Судя по всему, всё общение Бондарева в «Новом мире» после выхода «Тишины» продолжало происходить в основном на уровне Евгения Герасимова и Анны Берзер. Он сам в конце 1962 года признавался Константину Воробьёву, что из «новомирцев» регулярно видел одного Герасимова. «Старина, – писал Бондарев Воробьёву 11 ноября, – я два раза встречал Е. Герасимова, спрашивал о твоей вещи (повести „Убиты под Москвой“. – В. О.)» (РГАЛИ. Ф. 3146. Оп. 1. Д. 116. Л. 11).

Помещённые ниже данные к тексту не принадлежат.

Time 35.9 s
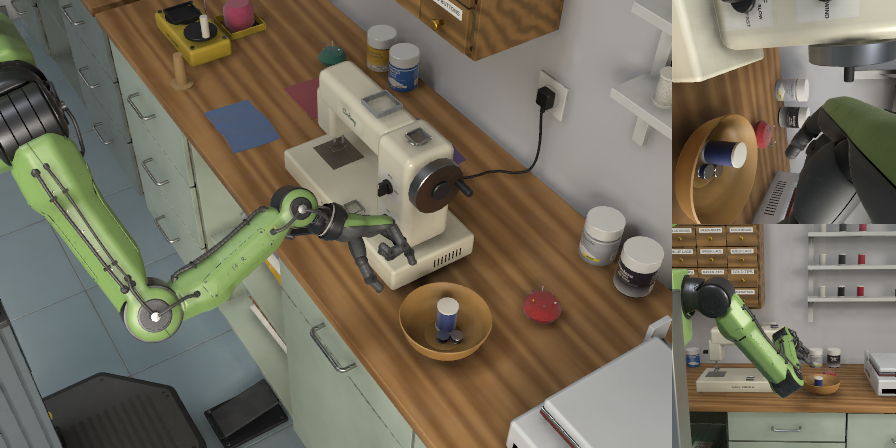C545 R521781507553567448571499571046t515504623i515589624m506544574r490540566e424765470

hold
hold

Герасимову же Бондарев потом принёс и продолжение «Тишины» – повесть «Двое» (в первом варианте она называлась «Не меч, но мир», но потом писателю этот заголовок показался чересчур напыщенным, и он от него отказался). Кстати, тогда же в редакции «Нового мира» появился ещё один нечужой Бондареву человек – Владимир Лакшин, который перешёл из «Литгазеты» на должность завотделом критики журнала. «Бондарев, – записал Лакшин 6 января 1964 года в свой дневник, – принёс новый роман – „Двое“. Беллетристика чуть повышенного уровня, „наш советский Ремарк“».